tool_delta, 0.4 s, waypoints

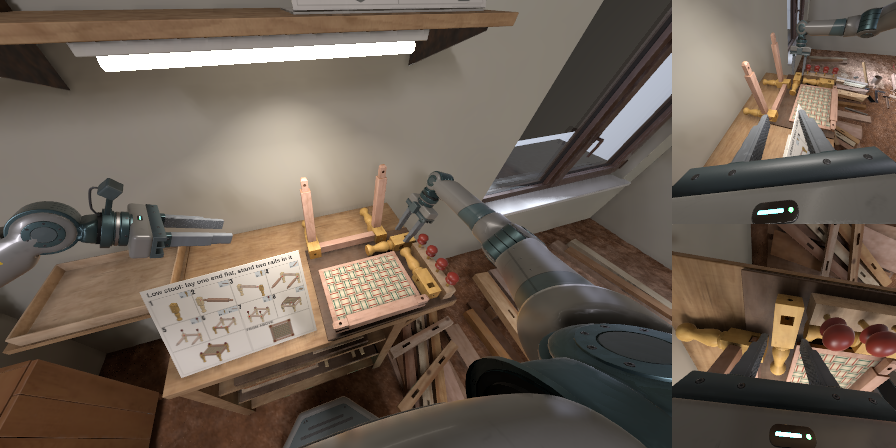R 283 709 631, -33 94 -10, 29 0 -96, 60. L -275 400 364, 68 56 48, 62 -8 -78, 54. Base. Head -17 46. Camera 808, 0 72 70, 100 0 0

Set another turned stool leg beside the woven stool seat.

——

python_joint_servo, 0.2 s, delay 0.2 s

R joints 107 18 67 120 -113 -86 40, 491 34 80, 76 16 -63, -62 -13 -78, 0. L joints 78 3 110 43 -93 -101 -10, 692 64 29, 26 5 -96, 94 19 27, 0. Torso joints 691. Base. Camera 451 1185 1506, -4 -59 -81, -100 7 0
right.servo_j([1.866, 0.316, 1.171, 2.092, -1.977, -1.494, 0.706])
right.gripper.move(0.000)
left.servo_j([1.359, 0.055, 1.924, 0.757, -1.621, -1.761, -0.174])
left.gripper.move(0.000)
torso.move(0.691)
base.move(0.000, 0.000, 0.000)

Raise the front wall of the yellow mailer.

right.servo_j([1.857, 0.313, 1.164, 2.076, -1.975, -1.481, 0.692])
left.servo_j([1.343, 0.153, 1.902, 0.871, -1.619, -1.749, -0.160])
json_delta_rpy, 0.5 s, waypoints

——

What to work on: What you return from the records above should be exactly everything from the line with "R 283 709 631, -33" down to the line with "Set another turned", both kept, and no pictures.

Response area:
R 283 709 631, -33 94 -10, 29 0 -96, 60. L -275 400 364, 68 56 48, 62 -8 -78, 54. Base. Head -17 46. Camera 808, 0 72 70, 100 0 0

Set another turned stool leg beside the woven stool seat.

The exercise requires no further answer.